There are definitely reasons to believe that certain people or organisations are hampering technological progress, when that progress will lead to their wallets getting lighter. This is normal, and will probably hamper progress, but I believe The Singularity is inevitable, whether we actively seek it out or whether it happens naturally.
A big part (perhaps the biggest and most difficult part) of achieving The Singularity is not technological superiority – that will arrive inevitably. The major challenge is cultural maturity: being able to accept the new direction of humanity, and the possibility of subsuming one’s identity beneath that of the civilization as a whole. And not all will go quietly. I imagine wars and cultural divides like we’ve never seen, splitting humanity into two or more distinct species (those who accept nanotech implants in their brains and the accelerated consciousness it provides, and those who hang on to archaic morals and stigmas about technology – just like today we still have Bush supporters).
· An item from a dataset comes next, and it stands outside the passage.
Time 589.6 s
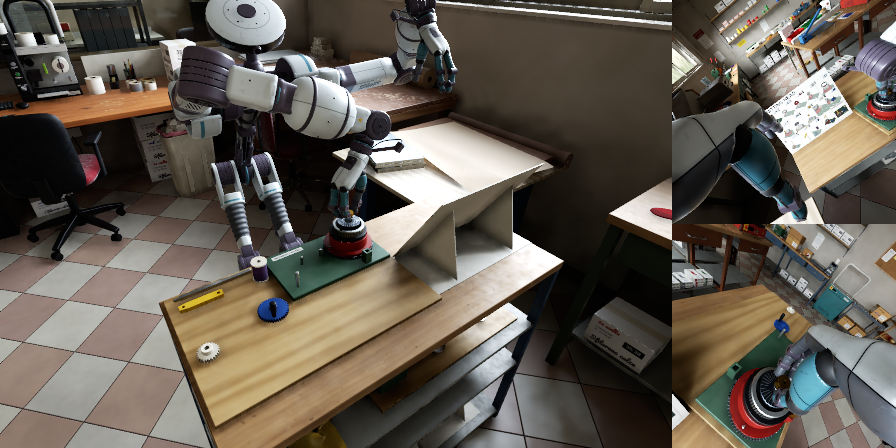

This theme occurs in a lot of sci-fi that deals with a post- or near-singularity humanity, probably because it seams like the most logical way for us to go.
Certainly we won’t all suddenly decide to upload ourselves into The Matrix and be happy about it, but as our planet dies it will become impractical to maintain our consciousnesses purely in a physical analogue form, and we will eventually have to allow our minds to expand into a more hospitable substrate than neurons and synapses.